That said, the usual cause for larger file size is embedded fonts. You can specify fonts in several different ways:

  • specify them and do not embed them (smallest size, however, text might not display correctly)
  • embed them fully (FPDF already supports this)
  • embed just the parts of characters that are used

The first option produces smallest files - I guess this is what you use with FPDF. Note that your PDF might display differently on different systems.

The second option produces largest files. Since the font is there it is (in theory - I have no experience with this) possible to edit file and add text in the same font.

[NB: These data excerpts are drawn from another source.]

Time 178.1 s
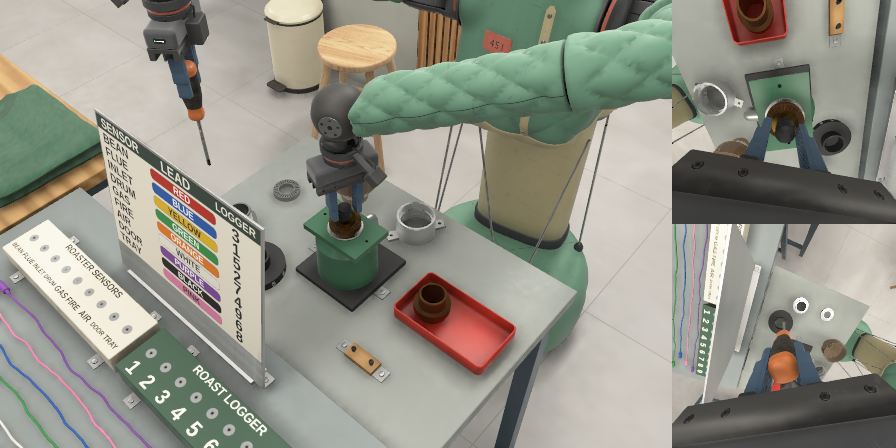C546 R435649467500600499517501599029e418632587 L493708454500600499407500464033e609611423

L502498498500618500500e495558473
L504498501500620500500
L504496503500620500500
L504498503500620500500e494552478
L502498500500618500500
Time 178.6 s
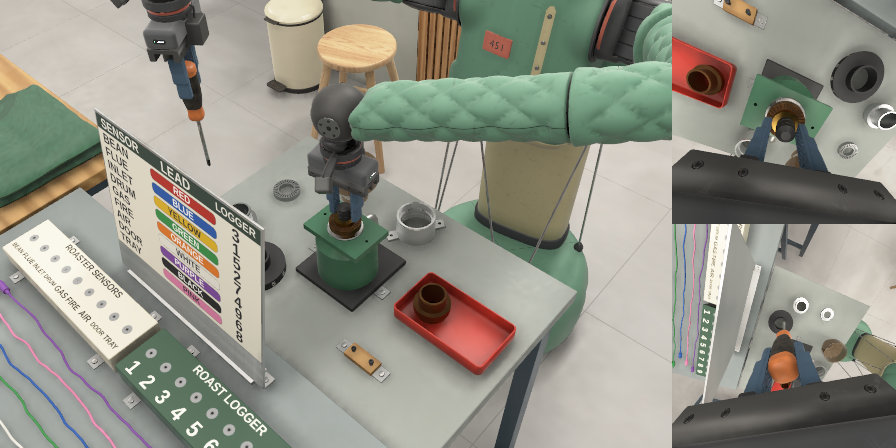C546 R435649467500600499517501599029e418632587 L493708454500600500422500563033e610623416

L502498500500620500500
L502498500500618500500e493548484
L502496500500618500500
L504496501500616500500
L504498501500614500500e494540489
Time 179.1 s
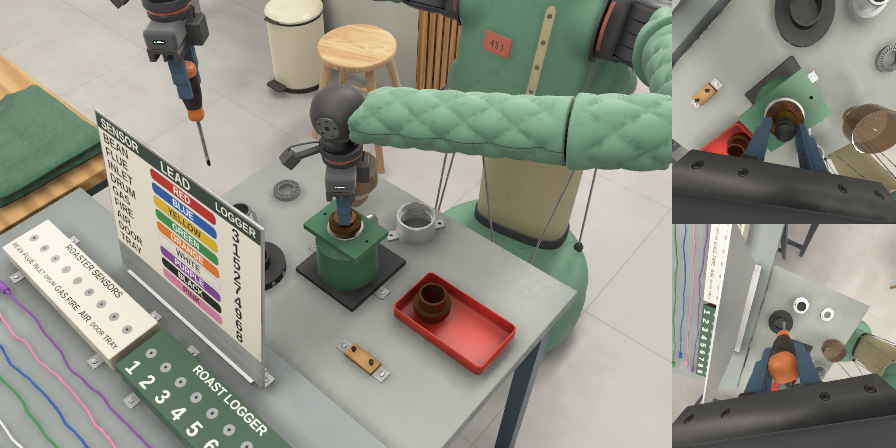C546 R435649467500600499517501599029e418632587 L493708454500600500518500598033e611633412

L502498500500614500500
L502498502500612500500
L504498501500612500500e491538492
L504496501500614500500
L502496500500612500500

The third option is the one that should be used in most cases, however, it is the most difficult to implement in libraries and core FPDF does not support it (TFPDF however does). It only embeds glyphs that are used so it produces cross-platform PDFs which are quite small.

The third option was not supported with TCPDF a few years ago (however, this might have changed by now). As I mentioned, it is also not supported in core FPDF - however, it is supported in MPDF and TFPDF (which I have successfully used in many projects).

On a side note, another reason for me not using TCPDF was unfriendly and unhelping attitude of mr. Asani (developer) in contrast with FPDF / MPDF / TFPDF community (Oliver, Ian,...) help on FPDF forum. It took 2 weeks of correspondence on forum before he admitted that TCPDF does not support partial font embedding. However, it is the license that is a real deal-breaker to me.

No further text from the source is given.